The bay, mangrove swamps, rivers and bushland were damaged in the twentieth century by material dumped into them, partly as a result of the council's land reclamation policy. The material dumped included toxic chemicals from industry. Moore Reserve was the site of a municipal rubbish tip. Dredging had also been carried out from the 1930s. All this resulted in "extensive destruction of habitat". Building along the shores of the bay also resulted in vegetation and tree coverage in the parks being almost completely destroyed.
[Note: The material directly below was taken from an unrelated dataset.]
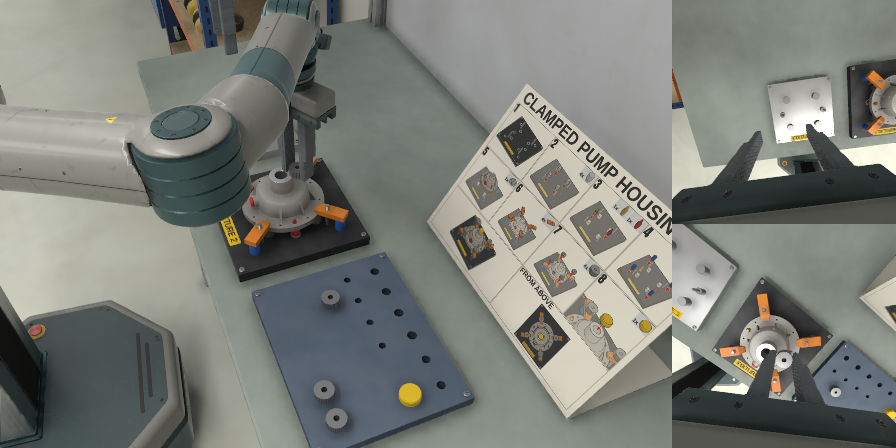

From the 1960s, residents protested about the environmental damage to the bay, and asked that the council act to protect the landscape and its native plants. This has been described as a "campaign ... attempting to defend a damaged and polluted river and the scarred remnants of its endemic bushland". As of 1999, water quality continued to be affected by chemicals leaching from the material dumped in the water and the swamps. Current council policy, as part of the Oatley Bay Creek Rehabilitation Project, is to regenerate, re-vegetate and conserve the biodiversity of the area, including the bushland and wetlands, and to improve the marine habitat. Some parts of Oatley Bay Creek continue to have high levels of biodiversity. Council policy is also to maintain the area for public recreation, both passive (play, picnics) and active (sports).

As of 2003, there continue to be environmental problems caused by mountain biking, rubbish and foxes.

In 2003, the bay was proposed for inclusion in the Great Kai'mia Way.

As of 2002, there was an incomplete Aboriginal land claim relating to some of the bay area.